Several theorems are proved. First, a natural ‘syntactic’ congruence \(F\equiv_ dF'\) on flowcharts is defined. Roughly, \(F\equiv_ dF'\) if F can be obtained from F’ by a series of steps corresponding to identifying equivalent vertices and eliminating inaccessible vertices. It is shown that F and F’ are \(\Sigma\)-schemes over T and if \(F\equiv_ dF'\) then F and F’ have the same interpretation in all strong iteration theories. More interestingly, it is shown that if F and F’ have the same interpretation in T itself, then T must be a strong iteration theory.

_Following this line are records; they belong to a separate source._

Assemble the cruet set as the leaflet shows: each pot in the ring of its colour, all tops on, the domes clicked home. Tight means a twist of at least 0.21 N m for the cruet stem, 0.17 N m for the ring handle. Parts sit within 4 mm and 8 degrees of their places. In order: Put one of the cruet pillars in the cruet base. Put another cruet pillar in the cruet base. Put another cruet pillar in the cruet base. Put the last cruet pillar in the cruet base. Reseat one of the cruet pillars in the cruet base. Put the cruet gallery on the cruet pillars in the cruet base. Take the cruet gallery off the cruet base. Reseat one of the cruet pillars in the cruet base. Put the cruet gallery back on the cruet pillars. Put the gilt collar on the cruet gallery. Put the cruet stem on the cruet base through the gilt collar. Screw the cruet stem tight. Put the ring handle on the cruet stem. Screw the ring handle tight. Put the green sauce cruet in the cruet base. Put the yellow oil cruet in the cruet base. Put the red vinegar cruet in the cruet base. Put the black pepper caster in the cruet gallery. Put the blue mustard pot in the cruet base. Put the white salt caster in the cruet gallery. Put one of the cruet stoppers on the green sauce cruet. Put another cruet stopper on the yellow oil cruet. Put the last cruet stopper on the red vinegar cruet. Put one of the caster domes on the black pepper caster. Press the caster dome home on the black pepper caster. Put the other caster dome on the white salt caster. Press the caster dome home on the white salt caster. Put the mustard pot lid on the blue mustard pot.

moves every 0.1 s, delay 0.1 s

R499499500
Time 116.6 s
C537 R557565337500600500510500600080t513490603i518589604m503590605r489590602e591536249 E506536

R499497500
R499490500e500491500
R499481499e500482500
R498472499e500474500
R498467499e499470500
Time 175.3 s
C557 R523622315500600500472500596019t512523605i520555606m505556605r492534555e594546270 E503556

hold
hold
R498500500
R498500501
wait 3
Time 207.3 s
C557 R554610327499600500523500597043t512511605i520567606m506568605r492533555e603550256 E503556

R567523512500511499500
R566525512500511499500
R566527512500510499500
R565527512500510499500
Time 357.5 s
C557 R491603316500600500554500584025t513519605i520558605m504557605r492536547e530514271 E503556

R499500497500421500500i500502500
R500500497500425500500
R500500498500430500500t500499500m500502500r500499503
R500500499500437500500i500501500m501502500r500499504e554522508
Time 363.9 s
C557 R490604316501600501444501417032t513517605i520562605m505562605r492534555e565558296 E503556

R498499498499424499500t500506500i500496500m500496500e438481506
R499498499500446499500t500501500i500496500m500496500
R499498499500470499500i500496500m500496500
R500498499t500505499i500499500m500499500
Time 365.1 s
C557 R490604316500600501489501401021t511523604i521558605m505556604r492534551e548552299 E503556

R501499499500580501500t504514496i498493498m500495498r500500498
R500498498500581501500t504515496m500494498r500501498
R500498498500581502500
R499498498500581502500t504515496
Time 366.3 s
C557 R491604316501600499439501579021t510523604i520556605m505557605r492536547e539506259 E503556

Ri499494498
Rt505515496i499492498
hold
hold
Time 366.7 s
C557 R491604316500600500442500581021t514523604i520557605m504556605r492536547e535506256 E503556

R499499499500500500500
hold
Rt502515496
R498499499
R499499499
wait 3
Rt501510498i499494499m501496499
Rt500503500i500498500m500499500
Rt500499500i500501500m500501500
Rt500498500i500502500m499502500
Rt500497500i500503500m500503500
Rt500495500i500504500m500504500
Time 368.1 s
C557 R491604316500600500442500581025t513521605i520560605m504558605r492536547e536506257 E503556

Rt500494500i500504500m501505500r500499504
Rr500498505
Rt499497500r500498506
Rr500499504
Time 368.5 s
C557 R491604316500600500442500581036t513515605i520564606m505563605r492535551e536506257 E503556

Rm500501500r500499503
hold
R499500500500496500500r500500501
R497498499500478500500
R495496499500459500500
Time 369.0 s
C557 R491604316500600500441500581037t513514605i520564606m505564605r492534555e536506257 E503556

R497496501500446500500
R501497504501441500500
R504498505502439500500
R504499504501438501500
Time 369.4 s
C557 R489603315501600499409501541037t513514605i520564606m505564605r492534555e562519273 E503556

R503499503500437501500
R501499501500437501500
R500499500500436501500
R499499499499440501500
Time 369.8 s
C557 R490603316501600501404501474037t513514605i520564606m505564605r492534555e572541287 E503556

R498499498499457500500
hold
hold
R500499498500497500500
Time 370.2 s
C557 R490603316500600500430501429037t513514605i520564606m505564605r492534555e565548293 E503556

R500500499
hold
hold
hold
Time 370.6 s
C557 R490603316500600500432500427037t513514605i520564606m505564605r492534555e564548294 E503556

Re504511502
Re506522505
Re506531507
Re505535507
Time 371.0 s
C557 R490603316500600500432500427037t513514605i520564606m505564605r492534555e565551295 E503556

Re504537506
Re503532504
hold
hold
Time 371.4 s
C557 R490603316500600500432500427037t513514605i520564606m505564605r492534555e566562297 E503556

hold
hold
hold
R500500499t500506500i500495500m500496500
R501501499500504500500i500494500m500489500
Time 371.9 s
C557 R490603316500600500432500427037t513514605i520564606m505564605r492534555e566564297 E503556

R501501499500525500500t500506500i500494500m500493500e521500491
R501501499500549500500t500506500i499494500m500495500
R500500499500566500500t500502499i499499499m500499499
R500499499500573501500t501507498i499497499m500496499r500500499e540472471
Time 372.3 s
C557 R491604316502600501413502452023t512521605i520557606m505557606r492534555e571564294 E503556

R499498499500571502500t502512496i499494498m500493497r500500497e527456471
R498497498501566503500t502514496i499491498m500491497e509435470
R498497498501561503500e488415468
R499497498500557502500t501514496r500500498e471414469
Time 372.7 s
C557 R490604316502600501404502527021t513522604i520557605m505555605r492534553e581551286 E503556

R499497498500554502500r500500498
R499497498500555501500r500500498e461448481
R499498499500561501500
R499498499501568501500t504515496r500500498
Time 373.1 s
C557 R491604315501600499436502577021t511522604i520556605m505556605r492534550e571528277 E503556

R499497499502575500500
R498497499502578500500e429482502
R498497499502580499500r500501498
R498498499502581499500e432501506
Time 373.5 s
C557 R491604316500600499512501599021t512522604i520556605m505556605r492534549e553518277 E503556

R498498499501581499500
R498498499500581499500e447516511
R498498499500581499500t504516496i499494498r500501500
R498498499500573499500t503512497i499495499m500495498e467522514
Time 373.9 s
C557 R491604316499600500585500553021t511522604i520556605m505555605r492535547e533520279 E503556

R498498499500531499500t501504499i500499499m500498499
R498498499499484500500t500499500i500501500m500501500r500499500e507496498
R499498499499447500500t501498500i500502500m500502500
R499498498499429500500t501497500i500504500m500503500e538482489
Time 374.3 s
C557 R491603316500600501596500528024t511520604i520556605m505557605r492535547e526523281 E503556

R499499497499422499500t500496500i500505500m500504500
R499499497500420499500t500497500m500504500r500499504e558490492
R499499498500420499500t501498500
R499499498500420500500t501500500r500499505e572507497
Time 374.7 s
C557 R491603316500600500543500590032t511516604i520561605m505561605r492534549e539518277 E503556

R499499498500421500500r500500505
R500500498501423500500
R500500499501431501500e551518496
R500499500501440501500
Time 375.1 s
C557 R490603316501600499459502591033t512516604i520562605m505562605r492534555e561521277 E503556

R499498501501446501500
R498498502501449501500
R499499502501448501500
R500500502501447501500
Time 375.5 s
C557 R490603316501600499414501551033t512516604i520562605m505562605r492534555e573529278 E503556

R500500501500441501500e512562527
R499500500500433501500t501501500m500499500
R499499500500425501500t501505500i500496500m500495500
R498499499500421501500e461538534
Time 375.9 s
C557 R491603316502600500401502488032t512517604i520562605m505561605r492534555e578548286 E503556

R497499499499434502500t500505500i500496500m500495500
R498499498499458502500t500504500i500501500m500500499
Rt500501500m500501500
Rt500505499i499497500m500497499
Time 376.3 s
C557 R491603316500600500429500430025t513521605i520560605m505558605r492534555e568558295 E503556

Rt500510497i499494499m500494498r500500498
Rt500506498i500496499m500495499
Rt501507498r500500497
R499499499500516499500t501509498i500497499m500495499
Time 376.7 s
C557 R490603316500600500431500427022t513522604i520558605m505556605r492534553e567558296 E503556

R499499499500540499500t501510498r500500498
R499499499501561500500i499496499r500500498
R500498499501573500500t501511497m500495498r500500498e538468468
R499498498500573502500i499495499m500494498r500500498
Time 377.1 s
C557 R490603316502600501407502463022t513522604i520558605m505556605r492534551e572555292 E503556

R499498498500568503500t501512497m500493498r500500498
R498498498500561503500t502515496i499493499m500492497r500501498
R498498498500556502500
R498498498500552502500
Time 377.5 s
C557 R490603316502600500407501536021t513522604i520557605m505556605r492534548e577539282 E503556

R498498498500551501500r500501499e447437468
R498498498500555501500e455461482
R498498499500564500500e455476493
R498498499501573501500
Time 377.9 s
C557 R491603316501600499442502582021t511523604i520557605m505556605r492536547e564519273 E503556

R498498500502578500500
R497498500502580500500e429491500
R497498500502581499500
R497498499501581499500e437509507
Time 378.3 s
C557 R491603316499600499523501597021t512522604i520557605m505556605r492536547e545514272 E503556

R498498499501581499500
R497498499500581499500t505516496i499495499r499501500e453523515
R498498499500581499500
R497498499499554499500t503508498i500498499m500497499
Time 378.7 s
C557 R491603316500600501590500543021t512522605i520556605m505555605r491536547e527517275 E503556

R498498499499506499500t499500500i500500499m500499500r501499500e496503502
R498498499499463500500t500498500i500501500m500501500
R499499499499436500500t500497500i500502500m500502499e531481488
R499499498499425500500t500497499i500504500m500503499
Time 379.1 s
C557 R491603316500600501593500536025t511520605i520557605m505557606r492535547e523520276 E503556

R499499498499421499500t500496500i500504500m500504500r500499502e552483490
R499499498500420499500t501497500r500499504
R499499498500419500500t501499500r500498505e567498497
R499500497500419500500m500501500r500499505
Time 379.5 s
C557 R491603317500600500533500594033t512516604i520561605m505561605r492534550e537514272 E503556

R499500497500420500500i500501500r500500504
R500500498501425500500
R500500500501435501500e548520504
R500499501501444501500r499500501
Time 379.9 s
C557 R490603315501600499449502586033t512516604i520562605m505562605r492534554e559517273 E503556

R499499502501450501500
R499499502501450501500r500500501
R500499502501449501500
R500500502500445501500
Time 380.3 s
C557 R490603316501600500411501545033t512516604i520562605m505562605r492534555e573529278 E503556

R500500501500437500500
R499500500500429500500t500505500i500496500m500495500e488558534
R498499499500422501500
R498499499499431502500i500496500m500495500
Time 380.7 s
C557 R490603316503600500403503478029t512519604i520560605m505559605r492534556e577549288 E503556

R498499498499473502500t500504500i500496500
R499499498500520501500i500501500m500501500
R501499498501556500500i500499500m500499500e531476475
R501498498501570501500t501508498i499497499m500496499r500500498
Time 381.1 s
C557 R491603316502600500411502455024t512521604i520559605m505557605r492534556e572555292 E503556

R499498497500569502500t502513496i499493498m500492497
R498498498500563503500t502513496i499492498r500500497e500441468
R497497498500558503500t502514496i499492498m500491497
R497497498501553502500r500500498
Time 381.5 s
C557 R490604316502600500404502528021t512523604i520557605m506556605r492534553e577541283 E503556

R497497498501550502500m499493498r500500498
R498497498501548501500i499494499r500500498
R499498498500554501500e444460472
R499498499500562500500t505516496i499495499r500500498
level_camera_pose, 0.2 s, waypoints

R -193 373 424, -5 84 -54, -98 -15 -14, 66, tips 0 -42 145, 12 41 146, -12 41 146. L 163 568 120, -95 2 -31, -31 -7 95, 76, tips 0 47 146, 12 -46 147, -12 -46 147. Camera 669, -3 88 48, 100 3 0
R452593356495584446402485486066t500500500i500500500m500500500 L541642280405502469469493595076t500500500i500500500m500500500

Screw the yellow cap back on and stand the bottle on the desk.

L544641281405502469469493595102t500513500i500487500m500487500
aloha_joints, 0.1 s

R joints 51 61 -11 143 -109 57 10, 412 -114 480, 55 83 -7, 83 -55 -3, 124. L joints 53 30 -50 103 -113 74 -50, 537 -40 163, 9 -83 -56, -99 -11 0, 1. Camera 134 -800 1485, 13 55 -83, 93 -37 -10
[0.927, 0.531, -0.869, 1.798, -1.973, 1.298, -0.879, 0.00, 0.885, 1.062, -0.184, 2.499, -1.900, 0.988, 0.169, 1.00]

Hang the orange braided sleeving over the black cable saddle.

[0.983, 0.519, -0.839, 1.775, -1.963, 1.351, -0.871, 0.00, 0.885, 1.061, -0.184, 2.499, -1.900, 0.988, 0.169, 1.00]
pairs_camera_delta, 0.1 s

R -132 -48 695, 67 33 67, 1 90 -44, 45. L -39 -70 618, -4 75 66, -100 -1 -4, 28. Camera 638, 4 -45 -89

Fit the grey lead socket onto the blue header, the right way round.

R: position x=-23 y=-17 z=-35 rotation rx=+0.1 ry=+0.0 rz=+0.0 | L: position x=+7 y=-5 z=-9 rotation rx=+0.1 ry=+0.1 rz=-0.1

Most of the examples of iteration theories of interest to the theory of computation are also strong iteration theories. Several axiomatizations of strong iteration theories are given here and it is noted that free iteration theories (i.e. labeled trees of finite index) are also the free strong iteration theories. The main technical result is that when T is a strong iteration theory, the \(\Sigma\)-schemes over T are the coproduct in the category of strong iteration theories of T and the strong iteration theory freely generated by \(\Sigma\).
The author proposes the name Elgot theory for strong iteration theories, on the grounds that Elgot made major contributions to the algebraic study of (deterministic) flowcharts and that a strong iteration theory is “close in spirit” to Elgot’s iterative theories. I think that Elgot might observe that his main interests were in the equational properties of flowchart algorithms. The functorial dagger implication was therefore not a topic of central concern to him, although he certainly knew of it and found it of interest.
Reviewer: S.Bloom

MSC:
68Q60 Specification and verification (program logics, model checking, etc.)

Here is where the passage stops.